= Alpha and Omega =

Christian symbol, first and last letters of the Greek alphabet

The Greek letters alpha and Omega

Alpha (Α, α) and Omega (Ω, ω) are the first and last letters of the Greek alphabet, and a title of Christ or God in the Book of Revelation. This pair of letters is used as a Christian symbol, and is often combined with the Cross, Chi Rho or other Christian symbols.

==Origin==
The first written record of the phrase "alpha and omega" is from some old manuscripts of the Christian New Testament.

The phrase "I am the Alpha and the Omega" (Koiné Greek: ἐγώ εἰμί τὸ Ἄλφα καὶ τὸ Ὦ), is an appellation of Jesus and of the Father in the Book of Revelation (verses 1:8, 21:6, and 22:13). (Note: At this time, the Greek name of the letter was still 'Ô' (Ὦ), which is found in the earliest Greek manuscripts; the later name "omega" (Ὦ μέγα) is found in many later Greek manuscripts.) The first part of this phrase ("I am the Alpha and the Omega") is first found in chapter 1 verse 8, and is found in every manuscript of Revelation that has 1:8. Several later manuscripts repeat "I am the Alpha and the Omega" in 1:11 as well, but do not receive support here from most of the oldest manuscripts, including the Alexandrine, Sinaitic, and Codex Ephraemi Rescriptus. It is, therefore, omitted in some modern translations. Scholar Robert Young stated, with regard to "I am the Alpha and the Omega" in 1:11, the "oldest [manuscripts] omit" it.

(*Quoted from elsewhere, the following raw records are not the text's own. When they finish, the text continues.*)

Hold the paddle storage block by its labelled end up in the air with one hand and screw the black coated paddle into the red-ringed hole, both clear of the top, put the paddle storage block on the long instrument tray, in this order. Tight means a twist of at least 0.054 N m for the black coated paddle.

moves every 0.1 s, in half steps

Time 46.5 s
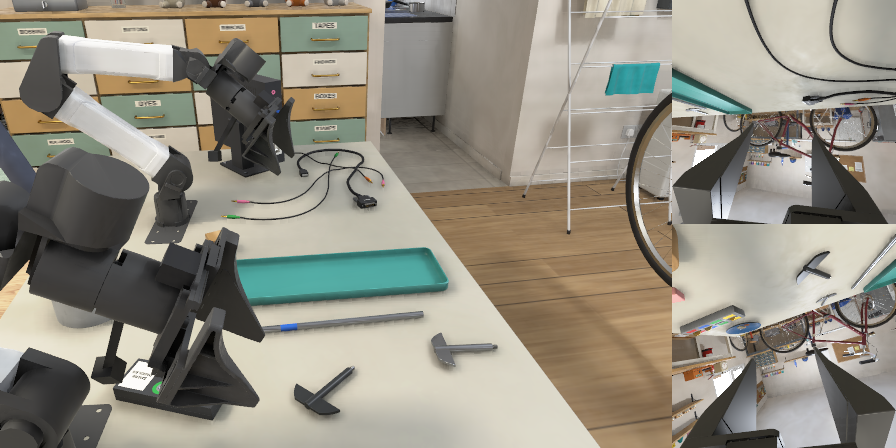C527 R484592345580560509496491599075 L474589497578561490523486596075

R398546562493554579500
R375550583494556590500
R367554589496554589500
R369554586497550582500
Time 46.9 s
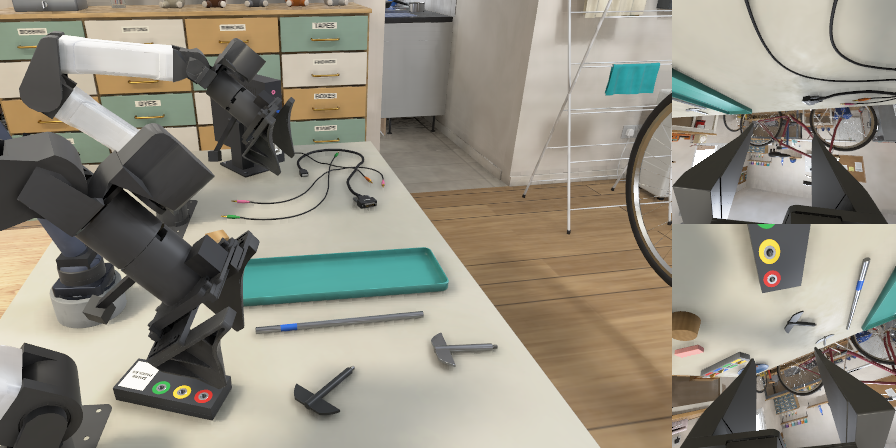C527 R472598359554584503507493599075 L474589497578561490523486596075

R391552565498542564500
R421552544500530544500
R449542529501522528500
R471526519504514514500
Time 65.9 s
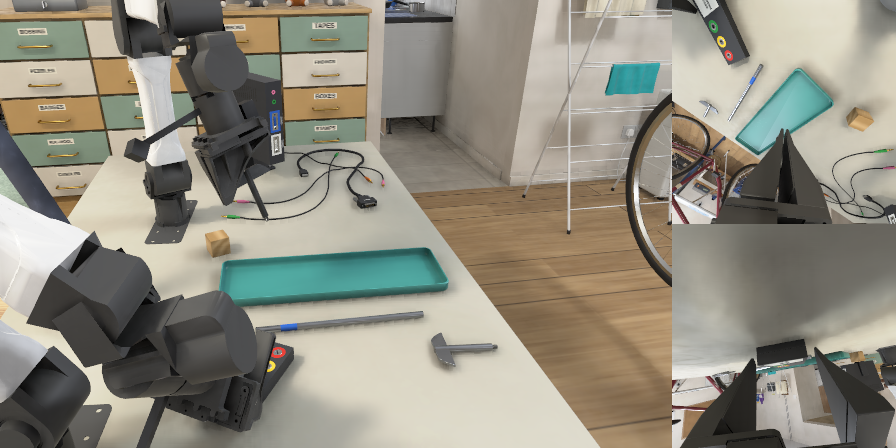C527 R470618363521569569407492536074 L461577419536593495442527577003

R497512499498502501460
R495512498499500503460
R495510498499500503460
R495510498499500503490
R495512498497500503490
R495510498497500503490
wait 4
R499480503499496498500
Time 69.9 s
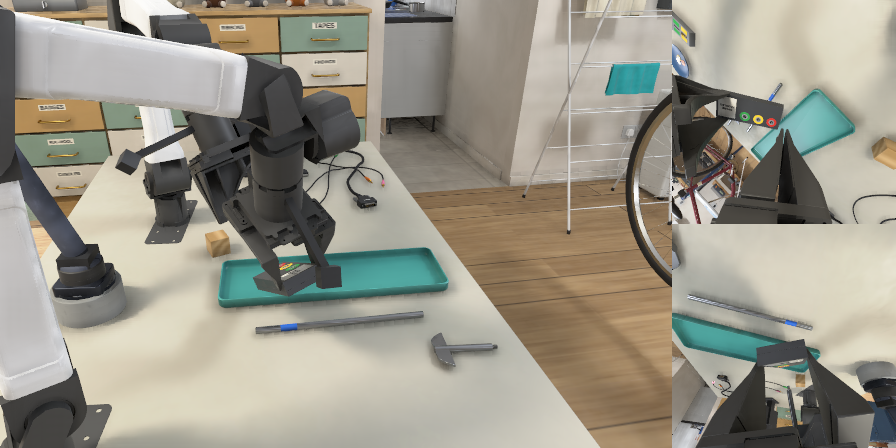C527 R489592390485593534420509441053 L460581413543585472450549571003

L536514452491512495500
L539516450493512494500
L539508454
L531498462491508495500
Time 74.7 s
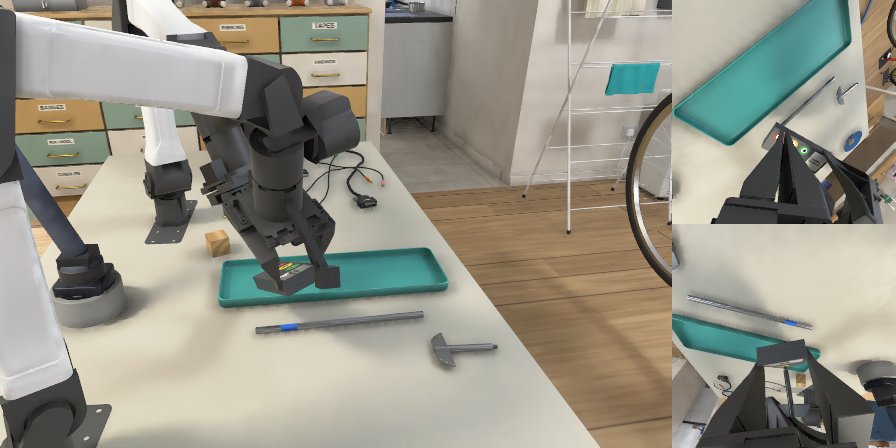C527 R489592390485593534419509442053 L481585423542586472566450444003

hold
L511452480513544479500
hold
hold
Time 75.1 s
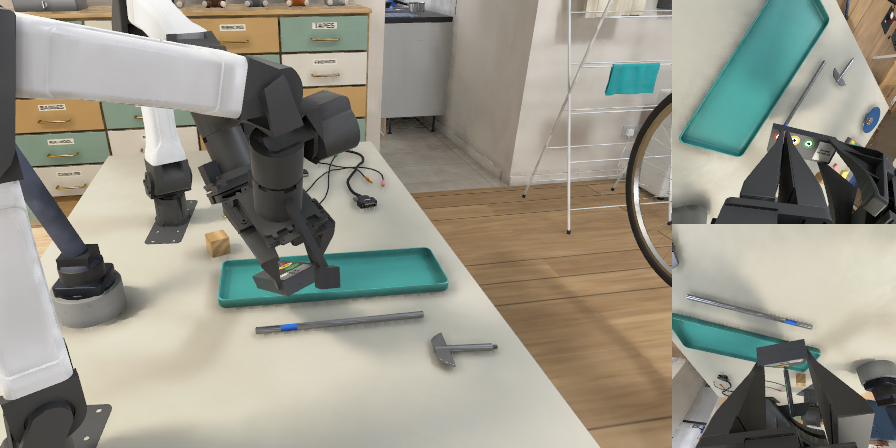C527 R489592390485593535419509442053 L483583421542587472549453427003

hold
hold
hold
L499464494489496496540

A similar reference is found in Isaiah 44, where God is said to be the first and the last. Elsewhere in the New Testament, the phrase "I am" is used several times by Jesus, particularly in the Gospel of John.

==Christianity==
Alpha (Α) and Omega (Ω) are the first and last letters, respectively, of the classical (Ionic) Greek alphabet. Thus, the phrase "I am the alpha and the omega" is further clarified with the additional phrase "the beginning and the end" in Revelation 21:6, 22:13, spoken by Jesus Christ to John the Divine. The first and last letters of the Greek alphabet were used because the book of Revelation is in the New Testament, which was originally written in Greek.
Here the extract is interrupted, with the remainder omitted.